End users generally push for open industrial technologies, especially those derived from commercial advancements, because they are cheaper due to economies of scale and are much more accessible. A popular example is Ethernet, which was created and made inexpensive by commercial markets, but is also very applicable for industrial applications. Open technologies are not necessarily guaranteed to work with each other, but their advantages typically outweigh any issues.
Digital Communication Media
The networking media is how connections are physically established. Here are some popular types for industrial devices, roughly in the order they were historically introduced:
- Parallel bus: A large cable bundle with many wires; multiple signal bits are transmitted in parallel at the same time.

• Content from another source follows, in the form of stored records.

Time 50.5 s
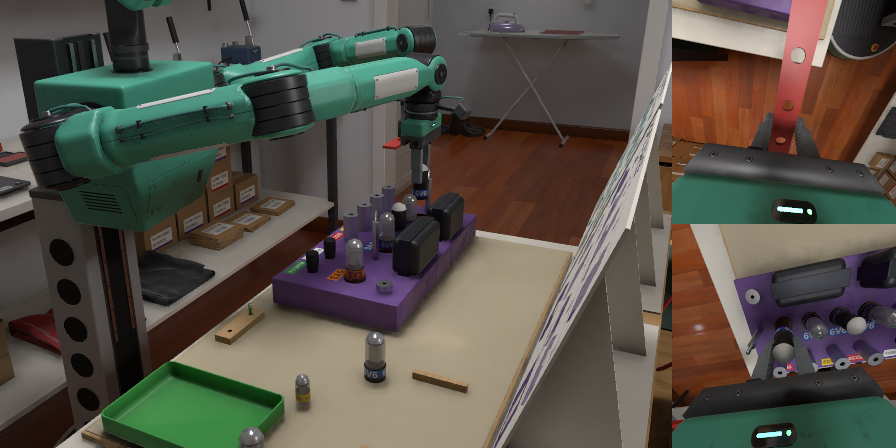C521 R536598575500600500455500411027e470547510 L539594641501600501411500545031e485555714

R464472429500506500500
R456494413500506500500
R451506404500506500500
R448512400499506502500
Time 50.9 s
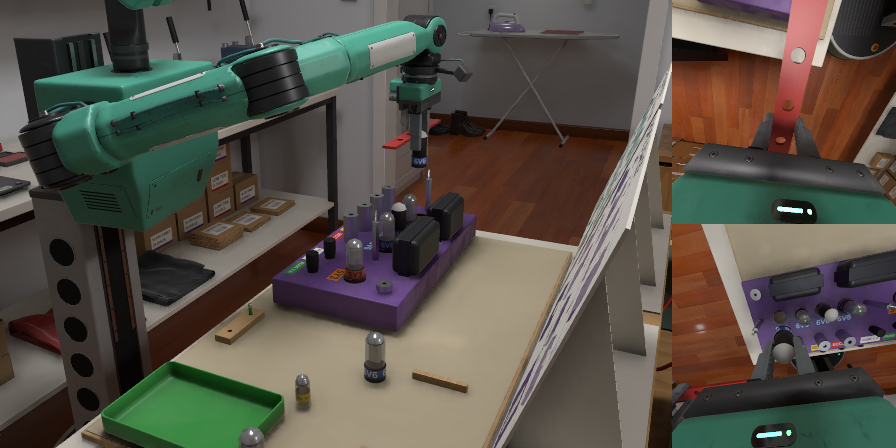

- Serial: Such as RS-232 or RS-485, communicates at varying speeds over two or four wires by transmitting signal bits one at a time serially.
- USB: Universal Serial Bus, a faster and more advanced implementation of serial, with several types.

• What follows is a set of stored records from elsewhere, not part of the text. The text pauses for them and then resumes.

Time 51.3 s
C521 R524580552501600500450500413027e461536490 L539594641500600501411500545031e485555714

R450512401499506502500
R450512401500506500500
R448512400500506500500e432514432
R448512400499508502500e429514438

- Ethernet: Contemporary high-speed network, uses four-pair cable or wireless Wi-Fi to serially transmit data packets. Older versions were slower and used different media.
Communication Protocols
Communications protocols are the languages used by devices to communicate over given media. Industrial communication protocols and fieldbus technologies will be discussed in more detail in another article. For the purposes of programming PLCs, open or proprietary media and protocols may be used. Older PLCs tend to be more proprietary, while newer PLCs are more open.
Programming a PLC Processor
Older PLCs were programmed using specialized handheld or desktop terminals. Newer PLCs, of course, use PC-based programming software, usually provided by the PLC vendor. Some PLCs may use open-source programming software like CODESYS, and or even be configurable through web interfaces or a mobile application.
Older PLCs also tended to use RS-232/485 cables, some with specialized or non-standard connectors, for transferring programs from a terminal to a PLC. A newer PLC will use a far more common USB cable, or sometimes a standard Ethernet wired connection, or even Wi-Fi. Regardless of the connection, the PLC vendor may use open or proprietary protocols.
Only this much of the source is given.